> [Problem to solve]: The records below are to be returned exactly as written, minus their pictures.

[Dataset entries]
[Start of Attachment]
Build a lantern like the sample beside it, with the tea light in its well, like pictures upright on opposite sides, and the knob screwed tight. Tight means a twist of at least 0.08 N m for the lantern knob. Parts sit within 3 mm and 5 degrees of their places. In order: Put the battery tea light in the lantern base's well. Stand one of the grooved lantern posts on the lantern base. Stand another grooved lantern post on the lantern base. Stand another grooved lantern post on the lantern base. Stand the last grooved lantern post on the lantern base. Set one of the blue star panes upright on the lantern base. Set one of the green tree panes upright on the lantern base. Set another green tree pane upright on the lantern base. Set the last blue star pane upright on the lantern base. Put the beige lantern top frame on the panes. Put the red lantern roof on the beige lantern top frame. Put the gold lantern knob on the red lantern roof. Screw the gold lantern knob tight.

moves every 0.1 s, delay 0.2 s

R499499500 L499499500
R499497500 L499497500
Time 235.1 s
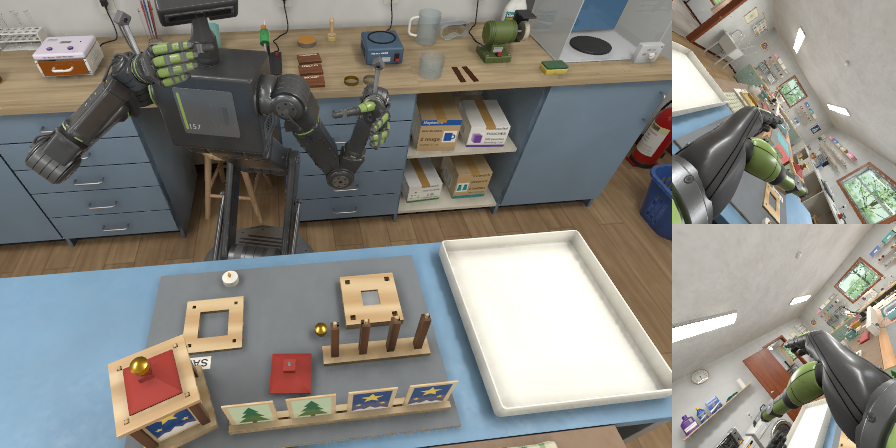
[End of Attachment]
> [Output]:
Build a lantern like the sample beside it, with the tea light in its well, like pictures upright on opposite sides, and the knob screwed tight. Tight means a twist of at least 0.08 N m for the lantern knob. Parts sit within 3 mm and 5 degrees of their places. In order: Put the battery tea light in the lantern base's well. Stand one of the grooved lantern posts on the lantern base. Stand another grooved lantern post on the lantern base. Stand another grooved lantern post on the lantern base. Stand the last grooved lantern post on the lantern base. Set one of the blue star panes upright on the lantern base. Set one of the green tree panes upright on the lantern base. Set another green tree pane upright on the lantern base. Set the last blue star pane upright on the lantern base. Put the beige lantern top frame on the panes. Put the red lantern roof on the beige lantern top frame. Put the gold lantern knob on the red lantern roof. Screw the gold lantern knob tight.

moves every 0.1 s, delay 0.2 s

R499499500 L499499500
R499497500 L499497500
Time 235.1 s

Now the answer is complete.